As I selected a small variant of the model, I trade accuracy for speed, the model is not going to suggest very smart things, but it’ll usually answer in much less than a second when I pause my typing, and since most of the code I type is not ground breaking, it often sees where I’m going, and can save me a few lines of typing (and the typoes that come with them), even if I might need to edit them (after all, I’m using vim, editing is what we are good at), and let’s not fool ourselves, I’d have to edit them anyway.

If I type from click import

my buffer immediately looks like this

from click import |command, option, argument
from typing import List
@command()
@option('--name', default='World', help='Name to greet')
def greet(name: str) -> None:                                                                                                                                                                                                                                                                                                                                                                                                                                                                       """Greet someone."""

While my cursor is still on the space after import I can decide to accept this suggestion, which will give me the start of a quick hello world with click, neat! If I accept it, I’ll get the rest of it as a followup suggestion.

But of course, that’s a very simple demo, if I have more context, with multiple buffers, classes defined in them, etc, it can relatively smartly use them and infill my current line depending on what’s being done elsewhere in the file. It’s not very smart, I still need to type some code (or sometimes, a comment) to indicate where I’m going, but I’m quite impressed by how much of the day to day stuff it can churn.

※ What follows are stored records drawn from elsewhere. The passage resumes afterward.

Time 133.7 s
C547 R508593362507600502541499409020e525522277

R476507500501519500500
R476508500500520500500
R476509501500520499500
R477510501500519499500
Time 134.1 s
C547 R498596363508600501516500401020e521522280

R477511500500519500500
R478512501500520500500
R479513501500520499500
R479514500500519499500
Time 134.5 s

There is a rule though, when I get a completion, it should look like what I’m expecting, if not, I should be able to read and understand it (of course, one must understand the code they commit), and if not, I should really look up what part of it I don’t know, and see if it fits. The danger of “vibe coding” is that you get a lot of code you don’t understand and can’t debug, and that’s a terrible place to get your project to, it’s not really a new danger, copy/pasting code from somewhere, and tinkering to make it work has been the practice of many coders for many ways, and the cose of many regrets.

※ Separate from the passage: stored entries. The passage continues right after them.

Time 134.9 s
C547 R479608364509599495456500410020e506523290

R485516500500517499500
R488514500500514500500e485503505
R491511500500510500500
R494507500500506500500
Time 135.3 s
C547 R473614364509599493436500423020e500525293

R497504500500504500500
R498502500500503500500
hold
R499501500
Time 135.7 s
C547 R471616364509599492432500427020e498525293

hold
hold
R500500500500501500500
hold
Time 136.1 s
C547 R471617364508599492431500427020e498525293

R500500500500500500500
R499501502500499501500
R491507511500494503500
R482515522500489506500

But sometimes, too, it does teach me a simpler way to do things, than I was about to do, and after checking that it really does work, I do appreciate it just like I would if a coworkers had shared it in a paring session.

16 août 2024

Let's do a bit more testing, shall we?

Can we put an image in there

A sculpture of a baby elephant, sitting on the street, in London

Picture of a building, made of bricks, in london

These images are hosted on google photos, and integrated using markdown, the process to get a link to a google photo image takes a few steps, but is not too hard: – first you have to share a picture, or a series of pictures, with a public link – open that link, and select the (or a, if you shared mulitple ones) picture from the gallery to view it. – right click it, copy the link to the image, or open the image in a new tab, and copy the link from url (or right click) from there. – type ![]() in your blog post. – paste the link to the image inside the parentheses. – type an image description inside the brackets. – if you want the description to be visible when the mouse overs the image, you can add it again, after the url, inside quotes. – the end result will look like ![this is an image description](https://example.com/url/to/image.jpeg "this is the image title") – you are done!

16 août 2024

Testing this nice piece of software.

Well, it's not vim, i can tell you that, but indeed it's still comfortable to write and read, certainly a good place to dump one's thoughts without too much complication.

I used to have a blog somewhere, should i try to unhearth these old posts? Not sure, a couple posts were interresting, i think, but half is probably mostly outdated, anyway.

Anyway, one thing i'm not totally sure about this software, is the localisation situation, i don't see anyway to set up the language in configuration, but it seems to display some parts of the UI in french (like dates), to please my browser's settings surely, but other elements seem to be in English.